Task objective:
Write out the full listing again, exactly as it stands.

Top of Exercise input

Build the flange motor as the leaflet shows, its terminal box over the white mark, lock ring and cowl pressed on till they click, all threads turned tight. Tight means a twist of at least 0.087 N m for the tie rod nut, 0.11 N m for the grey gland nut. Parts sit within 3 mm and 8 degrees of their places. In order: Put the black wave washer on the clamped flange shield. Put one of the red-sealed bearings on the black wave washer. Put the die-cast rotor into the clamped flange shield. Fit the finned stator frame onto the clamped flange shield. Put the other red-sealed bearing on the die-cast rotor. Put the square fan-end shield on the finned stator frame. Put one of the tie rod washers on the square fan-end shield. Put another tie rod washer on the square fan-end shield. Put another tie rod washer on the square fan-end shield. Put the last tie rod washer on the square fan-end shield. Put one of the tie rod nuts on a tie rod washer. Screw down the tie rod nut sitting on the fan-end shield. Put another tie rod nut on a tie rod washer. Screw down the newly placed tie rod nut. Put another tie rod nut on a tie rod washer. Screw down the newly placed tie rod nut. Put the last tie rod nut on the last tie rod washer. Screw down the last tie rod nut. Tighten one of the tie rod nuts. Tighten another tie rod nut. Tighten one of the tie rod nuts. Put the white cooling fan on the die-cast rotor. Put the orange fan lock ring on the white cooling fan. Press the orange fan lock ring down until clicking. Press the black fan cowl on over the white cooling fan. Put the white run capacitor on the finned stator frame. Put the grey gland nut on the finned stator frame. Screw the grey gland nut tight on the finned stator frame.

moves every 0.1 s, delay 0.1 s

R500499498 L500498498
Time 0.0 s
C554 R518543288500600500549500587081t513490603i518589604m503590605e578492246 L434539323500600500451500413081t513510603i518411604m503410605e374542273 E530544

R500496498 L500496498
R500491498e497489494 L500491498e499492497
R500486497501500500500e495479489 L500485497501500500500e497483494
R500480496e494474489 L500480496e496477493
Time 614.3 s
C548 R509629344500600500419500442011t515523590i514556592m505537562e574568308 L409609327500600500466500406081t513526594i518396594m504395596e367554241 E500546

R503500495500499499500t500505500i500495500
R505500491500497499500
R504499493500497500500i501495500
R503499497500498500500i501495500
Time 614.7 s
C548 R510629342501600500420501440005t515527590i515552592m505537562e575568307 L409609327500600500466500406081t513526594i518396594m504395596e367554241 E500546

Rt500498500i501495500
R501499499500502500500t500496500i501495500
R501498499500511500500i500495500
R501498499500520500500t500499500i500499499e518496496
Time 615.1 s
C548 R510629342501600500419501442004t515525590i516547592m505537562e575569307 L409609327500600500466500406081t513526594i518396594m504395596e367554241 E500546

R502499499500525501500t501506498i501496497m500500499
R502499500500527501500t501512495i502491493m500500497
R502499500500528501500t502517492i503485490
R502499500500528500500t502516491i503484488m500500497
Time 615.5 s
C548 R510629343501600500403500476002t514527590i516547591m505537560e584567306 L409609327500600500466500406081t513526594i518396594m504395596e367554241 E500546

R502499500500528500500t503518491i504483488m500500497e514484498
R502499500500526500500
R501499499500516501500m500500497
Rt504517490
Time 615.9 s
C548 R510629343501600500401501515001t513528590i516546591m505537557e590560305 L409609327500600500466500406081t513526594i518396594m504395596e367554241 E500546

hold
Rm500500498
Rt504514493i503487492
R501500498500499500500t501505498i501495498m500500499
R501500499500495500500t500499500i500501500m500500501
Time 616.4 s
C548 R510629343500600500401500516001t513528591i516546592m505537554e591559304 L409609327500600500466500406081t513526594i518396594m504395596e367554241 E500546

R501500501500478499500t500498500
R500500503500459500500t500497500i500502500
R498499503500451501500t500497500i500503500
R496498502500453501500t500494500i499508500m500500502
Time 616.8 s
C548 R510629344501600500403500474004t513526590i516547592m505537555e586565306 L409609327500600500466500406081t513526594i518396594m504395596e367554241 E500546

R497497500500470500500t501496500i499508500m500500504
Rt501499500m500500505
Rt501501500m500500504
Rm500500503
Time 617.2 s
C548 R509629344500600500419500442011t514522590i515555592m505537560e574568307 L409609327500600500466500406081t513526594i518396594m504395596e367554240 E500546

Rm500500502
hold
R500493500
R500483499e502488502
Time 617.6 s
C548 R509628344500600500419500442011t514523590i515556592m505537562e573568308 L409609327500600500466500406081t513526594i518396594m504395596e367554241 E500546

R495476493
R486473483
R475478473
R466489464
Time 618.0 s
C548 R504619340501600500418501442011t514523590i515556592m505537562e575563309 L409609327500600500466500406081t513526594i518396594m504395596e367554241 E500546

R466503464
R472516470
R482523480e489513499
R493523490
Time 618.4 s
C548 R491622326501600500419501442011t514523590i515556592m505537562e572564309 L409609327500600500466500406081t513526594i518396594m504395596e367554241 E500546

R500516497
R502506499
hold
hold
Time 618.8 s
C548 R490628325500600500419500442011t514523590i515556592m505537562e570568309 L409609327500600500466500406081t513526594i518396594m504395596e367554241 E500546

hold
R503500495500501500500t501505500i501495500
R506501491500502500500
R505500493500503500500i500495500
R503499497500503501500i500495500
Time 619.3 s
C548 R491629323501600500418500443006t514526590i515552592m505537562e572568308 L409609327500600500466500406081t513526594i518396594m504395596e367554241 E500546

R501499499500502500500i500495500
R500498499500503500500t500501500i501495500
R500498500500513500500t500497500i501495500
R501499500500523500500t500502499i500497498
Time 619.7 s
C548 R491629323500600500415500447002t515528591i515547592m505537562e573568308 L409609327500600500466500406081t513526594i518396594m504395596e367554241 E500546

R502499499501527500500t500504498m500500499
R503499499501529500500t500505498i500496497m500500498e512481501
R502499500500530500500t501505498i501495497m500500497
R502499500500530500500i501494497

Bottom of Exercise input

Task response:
Build the flange motor as the leaflet shows, its terminal box over the white mark, lock ring and cowl pressed on till they click, all threads turned tight. Tight means a twist of at least 0.087 N m for the tie rod nut, 0.11 N m for the grey gland nut. Parts sit within 3 mm and 8 degrees of their places. In order: Put the black wave washer on the clamped flange shield. Put one of the red-sealed bearings on the black wave washer. Put the die-cast rotor into the clamped flange shield. Fit the finned stator frame onto the clamped flange shield. Put the other red-sealed bearing on the die-cast rotor. Put the square fan-end shield on the finned stator frame. Put one of the tie rod washers on the square fan-end shield. Put another tie rod washer on the square fan-end shield. Put another tie rod washer on the square fan-end shield. Put the last tie rod washer on the square fan-end shield. Put one of the tie rod nuts on a tie rod washer. Screw down the tie rod nut sitting on the fan-end shield. Put another tie rod nut on a tie rod washer. Screw down the newly placed tie rod nut. Put another tie rod nut on a tie rod washer. Screw down the newly placed tie rod nut. Put the last tie rod nut on the last tie rod washer. Screw down the last tie rod nut. Tighten one of the tie rod nuts. Tighten another tie rod nut. Tighten one of the tie rod nuts. Put the white cooling fan on the die-cast rotor. Put the orange fan lock ring on the white cooling fan. Press the orange fan lock ring down until clicking. Press the black fan cowl on over the white cooling fan. Put the white run capacitor on the finned stator frame. Put the grey gland nut on the finned stator frame. Screw the grey gland nut tight on the finned stator frame.

moves every 0.1 s, delay 0.1 s

R500499498 L500498498
Time 0.0 s
C554 R518543288500600500549500587081t513490603i518589604m503590605e578492246 L434539323500600500451500413081t513510603i518411604m503410605e374542273 E530544

R500496498 L500496498
R500491498e497489494 L500491498e499492497
R500486497501500500500e495479489 L500485497501500500500e497483494
R500480496e494474489 L500480496e496477493
Time 614.3 s
C548 R509629344500600500419500442011t515523590i514556592m505537562e574568308 L409609327500600500466500406081t513526594i518396594m504395596e367554241 E500546

R503500495500499499500t500505500i500495500
R505500491500497499500
R504499493500497500500i501495500
R503499497500498500500i501495500
Time 614.7 s
C548 R510629342501600500420501440005t515527590i515552592m505537562e575568307 L409609327500600500466500406081t513526594i518396594m504395596e367554241 E500546

Rt500498500i501495500
R501499499500502500500t500496500i501495500
R501498499500511500500i500495500
R501498499500520500500t500499500i500499499e518496496
Time 615.1 s
C548 R510629342501600500419501442004t515525590i516547592m505537562e575569307 L409609327500600500466500406081t513526594i518396594m504395596e367554241 E500546

R502499499500525501500t501506498i501496497m500500499
R502499500500527501500t501512495i502491493m500500497
R502499500500528501500t502517492i503485490
R502499500500528500500t502516491i503484488m500500497
Time 615.5 s
C548 R510629343501600500403500476002t514527590i516547591m505537560e584567306 L409609327500600500466500406081t513526594i518396594m504395596e367554241 E500546

R502499500500528500500t503518491i504483488m500500497e514484498
R502499500500526500500
R501499499500516501500m500500497
Rt504517490
Time 615.9 s
C548 R510629343501600500401501515001t513528590i516546591m505537557e590560305 L409609327500600500466500406081t513526594i518396594m504395596e367554241 E500546

hold
Rm500500498
Rt504514493i503487492
R501500498500499500500t501505498i501495498m500500499
R501500499500495500500t500499500i500501500m500500501
Time 616.4 s
C548 R510629343500600500401500516001t513528591i516546592m505537554e591559304 L409609327500600500466500406081t513526594i518396594m504395596e367554241 E500546

R501500501500478499500t500498500
R500500503500459500500t500497500i500502500
R498499503500451501500t500497500i500503500
R496498502500453501500t500494500i499508500m500500502
Time 616.8 s
C548 R510629344501600500403500474004t513526590i516547592m505537555e586565306 L409609327500600500466500406081t513526594i518396594m504395596e367554241 E500546

R497497500500470500500t501496500i499508500m500500504
Rt501499500m500500505
Rt501501500m500500504
Rm500500503
Time 617.2 s
C548 R509629344500600500419500442011t514522590i515555592m505537560e574568307 L409609327500600500466500406081t513526594i518396594m504395596e367554240 E500546

Rm500500502
hold
R500493500
R500483499e502488502
Time 617.6 s
C548 R509628344500600500419500442011t514523590i515556592m505537562e573568308 L409609327500600500466500406081t513526594i518396594m504395596e367554241 E500546

R495476493
R486473483
R475478473
R466489464
Time 618.0 s
C548 R504619340501600500418501442011t514523590i515556592m505537562e575563309 L409609327500600500466500406081t513526594i518396594m504395596e367554241 E500546

R466503464
R472516470
R482523480e489513499
R493523490
Time 618.4 s
C548 R491622326501600500419501442011t514523590i515556592m505537562e572564309 L409609327500600500466500406081t513526594i518396594m504395596e367554241 E500546

R500516497
R502506499
hold
hold
Time 618.8 s
C548 R490628325500600500419500442011t514523590i515556592m505537562e570568309 L409609327500600500466500406081t513526594i518396594m504395596e367554241 E500546

hold
R503500495500501500500t501505500i501495500
R506501491500502500500
R505500493500503500500i500495500
R503499497500503501500i500495500
Time 619.3 s
C548 R491629323501600500418500443006t514526590i515552592m505537562e572568308 L409609327500600500466500406081t513526594i518396594m504395596e367554241 E500546

R501499499500502500500i500495500
R500498499500503500500t500501500i501495500
R500498500500513500500t500497500i501495500
R501499500500523500500t500502499i500497498
Time 619.7 s
C548 R491629323500600500415500447002t515528591i515547592m505537562e573568308 L409609327500600500466500406081t513526594i518396594m504395596e367554241 E500546

R502499499501527500500t500504498m500500499
R503499499501529500500t500505498i500496497m500500498e512481501
R502499500500530500500t501505498i501495497m500500497
R502499500500530500500i501494497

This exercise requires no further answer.